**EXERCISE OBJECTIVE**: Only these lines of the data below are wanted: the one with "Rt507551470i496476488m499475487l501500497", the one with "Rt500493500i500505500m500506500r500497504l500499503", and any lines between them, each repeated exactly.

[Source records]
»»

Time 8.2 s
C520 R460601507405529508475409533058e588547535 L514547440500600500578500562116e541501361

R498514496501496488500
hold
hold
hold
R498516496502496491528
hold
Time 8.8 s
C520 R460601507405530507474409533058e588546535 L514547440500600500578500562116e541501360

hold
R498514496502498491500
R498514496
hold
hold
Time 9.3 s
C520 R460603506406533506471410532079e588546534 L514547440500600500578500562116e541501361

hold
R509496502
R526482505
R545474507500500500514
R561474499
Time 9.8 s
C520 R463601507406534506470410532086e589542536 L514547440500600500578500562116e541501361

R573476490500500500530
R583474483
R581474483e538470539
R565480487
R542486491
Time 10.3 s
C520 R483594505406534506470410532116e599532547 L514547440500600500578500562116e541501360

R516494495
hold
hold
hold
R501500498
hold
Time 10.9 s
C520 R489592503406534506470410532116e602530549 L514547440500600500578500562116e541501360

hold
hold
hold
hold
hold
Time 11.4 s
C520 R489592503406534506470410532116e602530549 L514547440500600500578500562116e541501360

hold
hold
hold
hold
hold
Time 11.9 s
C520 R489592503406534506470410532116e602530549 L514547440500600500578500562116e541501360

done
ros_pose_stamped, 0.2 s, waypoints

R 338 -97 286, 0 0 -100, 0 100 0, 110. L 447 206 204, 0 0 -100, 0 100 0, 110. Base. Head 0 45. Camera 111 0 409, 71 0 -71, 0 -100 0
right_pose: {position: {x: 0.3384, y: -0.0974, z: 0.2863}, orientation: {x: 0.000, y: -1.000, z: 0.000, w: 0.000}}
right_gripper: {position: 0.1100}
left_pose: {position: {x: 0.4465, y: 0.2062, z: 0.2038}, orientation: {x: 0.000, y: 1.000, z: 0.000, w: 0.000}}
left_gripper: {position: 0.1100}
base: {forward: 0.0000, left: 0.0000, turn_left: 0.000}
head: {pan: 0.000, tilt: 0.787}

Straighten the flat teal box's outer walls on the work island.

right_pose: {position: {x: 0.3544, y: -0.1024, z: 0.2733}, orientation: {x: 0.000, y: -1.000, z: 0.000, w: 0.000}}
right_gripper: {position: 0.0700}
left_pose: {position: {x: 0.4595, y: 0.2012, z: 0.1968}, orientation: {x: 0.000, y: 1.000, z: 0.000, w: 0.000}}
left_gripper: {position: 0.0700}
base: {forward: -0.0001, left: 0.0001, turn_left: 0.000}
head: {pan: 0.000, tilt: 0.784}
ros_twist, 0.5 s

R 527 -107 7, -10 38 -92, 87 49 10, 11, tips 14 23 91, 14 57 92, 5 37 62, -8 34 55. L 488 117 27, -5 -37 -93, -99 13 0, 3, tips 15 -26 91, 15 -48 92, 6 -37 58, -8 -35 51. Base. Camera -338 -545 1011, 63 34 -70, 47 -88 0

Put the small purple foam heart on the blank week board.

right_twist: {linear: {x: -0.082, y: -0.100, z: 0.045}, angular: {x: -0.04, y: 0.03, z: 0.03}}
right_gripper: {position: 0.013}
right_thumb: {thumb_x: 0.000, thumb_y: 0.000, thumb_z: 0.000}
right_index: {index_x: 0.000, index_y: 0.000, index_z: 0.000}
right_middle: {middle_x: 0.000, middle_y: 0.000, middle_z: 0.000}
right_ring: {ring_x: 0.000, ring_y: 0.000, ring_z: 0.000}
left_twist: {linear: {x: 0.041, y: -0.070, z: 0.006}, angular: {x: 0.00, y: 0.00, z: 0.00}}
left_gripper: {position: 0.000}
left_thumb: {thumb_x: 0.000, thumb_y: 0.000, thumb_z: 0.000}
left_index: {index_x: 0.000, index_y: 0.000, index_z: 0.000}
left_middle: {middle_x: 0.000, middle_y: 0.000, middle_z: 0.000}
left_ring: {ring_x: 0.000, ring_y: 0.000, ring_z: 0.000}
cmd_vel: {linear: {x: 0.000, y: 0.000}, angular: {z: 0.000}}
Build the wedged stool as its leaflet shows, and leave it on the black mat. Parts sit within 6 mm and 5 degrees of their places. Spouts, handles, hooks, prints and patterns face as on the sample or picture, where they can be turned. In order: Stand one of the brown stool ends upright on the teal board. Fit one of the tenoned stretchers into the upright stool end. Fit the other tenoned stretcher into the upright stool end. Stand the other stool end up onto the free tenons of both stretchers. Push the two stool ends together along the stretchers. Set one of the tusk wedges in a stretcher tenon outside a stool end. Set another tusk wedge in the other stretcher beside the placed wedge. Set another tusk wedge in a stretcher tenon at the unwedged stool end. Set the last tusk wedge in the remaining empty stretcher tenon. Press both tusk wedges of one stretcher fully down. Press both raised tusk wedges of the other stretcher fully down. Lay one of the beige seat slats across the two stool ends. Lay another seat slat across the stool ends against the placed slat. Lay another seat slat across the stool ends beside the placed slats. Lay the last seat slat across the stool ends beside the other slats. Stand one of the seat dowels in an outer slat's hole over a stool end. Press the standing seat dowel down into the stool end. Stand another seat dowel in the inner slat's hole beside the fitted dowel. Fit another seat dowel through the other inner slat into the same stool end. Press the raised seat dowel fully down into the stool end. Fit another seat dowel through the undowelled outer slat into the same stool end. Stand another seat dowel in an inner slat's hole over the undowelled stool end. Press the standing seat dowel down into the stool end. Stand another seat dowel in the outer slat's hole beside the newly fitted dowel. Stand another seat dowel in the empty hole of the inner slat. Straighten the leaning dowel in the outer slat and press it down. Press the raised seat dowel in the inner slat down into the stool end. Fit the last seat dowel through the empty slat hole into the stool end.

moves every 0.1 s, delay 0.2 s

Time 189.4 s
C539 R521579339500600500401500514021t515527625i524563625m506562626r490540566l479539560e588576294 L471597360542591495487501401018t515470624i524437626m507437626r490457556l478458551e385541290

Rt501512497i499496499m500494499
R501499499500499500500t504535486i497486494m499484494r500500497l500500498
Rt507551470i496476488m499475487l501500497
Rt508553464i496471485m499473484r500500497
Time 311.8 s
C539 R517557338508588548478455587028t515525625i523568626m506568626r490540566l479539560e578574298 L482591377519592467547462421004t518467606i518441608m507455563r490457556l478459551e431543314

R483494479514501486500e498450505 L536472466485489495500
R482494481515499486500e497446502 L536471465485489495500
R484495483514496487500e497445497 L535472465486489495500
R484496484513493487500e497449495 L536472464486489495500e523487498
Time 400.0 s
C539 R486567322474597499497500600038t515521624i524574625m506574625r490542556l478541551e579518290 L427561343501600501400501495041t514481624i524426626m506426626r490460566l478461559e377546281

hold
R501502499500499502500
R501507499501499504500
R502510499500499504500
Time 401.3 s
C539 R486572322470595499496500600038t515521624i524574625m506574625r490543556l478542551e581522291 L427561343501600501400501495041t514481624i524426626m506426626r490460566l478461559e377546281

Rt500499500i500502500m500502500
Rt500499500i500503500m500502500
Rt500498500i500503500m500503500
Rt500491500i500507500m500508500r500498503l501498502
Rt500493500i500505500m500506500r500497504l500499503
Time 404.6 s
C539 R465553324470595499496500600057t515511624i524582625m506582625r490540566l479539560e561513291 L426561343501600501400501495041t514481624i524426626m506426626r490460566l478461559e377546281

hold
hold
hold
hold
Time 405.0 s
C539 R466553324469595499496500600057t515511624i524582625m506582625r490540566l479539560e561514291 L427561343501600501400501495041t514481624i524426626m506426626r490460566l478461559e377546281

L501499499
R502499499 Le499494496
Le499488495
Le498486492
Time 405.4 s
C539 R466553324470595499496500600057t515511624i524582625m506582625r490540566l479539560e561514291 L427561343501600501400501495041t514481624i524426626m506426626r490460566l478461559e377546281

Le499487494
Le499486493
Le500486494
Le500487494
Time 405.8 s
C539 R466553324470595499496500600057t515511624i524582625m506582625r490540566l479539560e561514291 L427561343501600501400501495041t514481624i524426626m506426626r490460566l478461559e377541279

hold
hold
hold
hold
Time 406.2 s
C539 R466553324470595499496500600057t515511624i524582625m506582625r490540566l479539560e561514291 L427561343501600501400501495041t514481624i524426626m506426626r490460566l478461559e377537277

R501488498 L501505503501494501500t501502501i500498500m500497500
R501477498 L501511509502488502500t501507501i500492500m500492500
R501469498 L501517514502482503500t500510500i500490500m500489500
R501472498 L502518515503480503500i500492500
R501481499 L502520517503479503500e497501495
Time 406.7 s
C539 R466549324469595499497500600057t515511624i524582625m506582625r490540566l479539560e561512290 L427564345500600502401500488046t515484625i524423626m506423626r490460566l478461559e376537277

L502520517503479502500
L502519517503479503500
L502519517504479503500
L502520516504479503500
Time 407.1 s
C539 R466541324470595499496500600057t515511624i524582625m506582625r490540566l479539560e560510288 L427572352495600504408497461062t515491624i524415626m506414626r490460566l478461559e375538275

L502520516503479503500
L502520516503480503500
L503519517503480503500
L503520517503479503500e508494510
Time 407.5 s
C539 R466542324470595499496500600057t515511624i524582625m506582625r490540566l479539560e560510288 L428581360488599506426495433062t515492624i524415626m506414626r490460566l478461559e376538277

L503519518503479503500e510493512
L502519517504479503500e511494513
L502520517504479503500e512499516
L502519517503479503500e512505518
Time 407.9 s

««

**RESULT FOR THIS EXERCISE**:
Rt507551470i496476488m499475487l501500497
Rt508553464i496471485m499473484r500500497
Time 311.8 s
C539 R517557338508588548478455587028t515525625i523568626m506568626r490540566l479539560e578574298 L482591377519592467547462421004t518467606i518441608m507455563r490457556l478459551e431543314

R483494479514501486500e498450505 L536472466485489495500
R482494481515499486500e497446502 L536471465485489495500
R484495483514496487500e497445497 L535472465486489495500
R484496484513493487500e497449495 L536472464486489495500e523487498
Time 400.0 s
C539 R486567322474597499497500600038t515521624i524574625m506574625r490542556l478541551e579518290 L427561343501600501400501495041t514481624i524426626m506426626r490460566l478461559e377546281

hold
R501502499500499502500
R501507499501499504500
R502510499500499504500
Time 401.3 s
C539 R486572322470595499496500600038t515521624i524574625m506574625r490543556l478542551e581522291 L427561343501600501400501495041t514481624i524426626m506426626r490460566l478461559e377546281

Rt500499500i500502500m500502500
Rt500499500i500503500m500502500
Rt500498500i500503500m500503500
Rt500491500i500507500m500508500r500498503l501498502
Rt500493500i500505500m500506500r500497504l500499503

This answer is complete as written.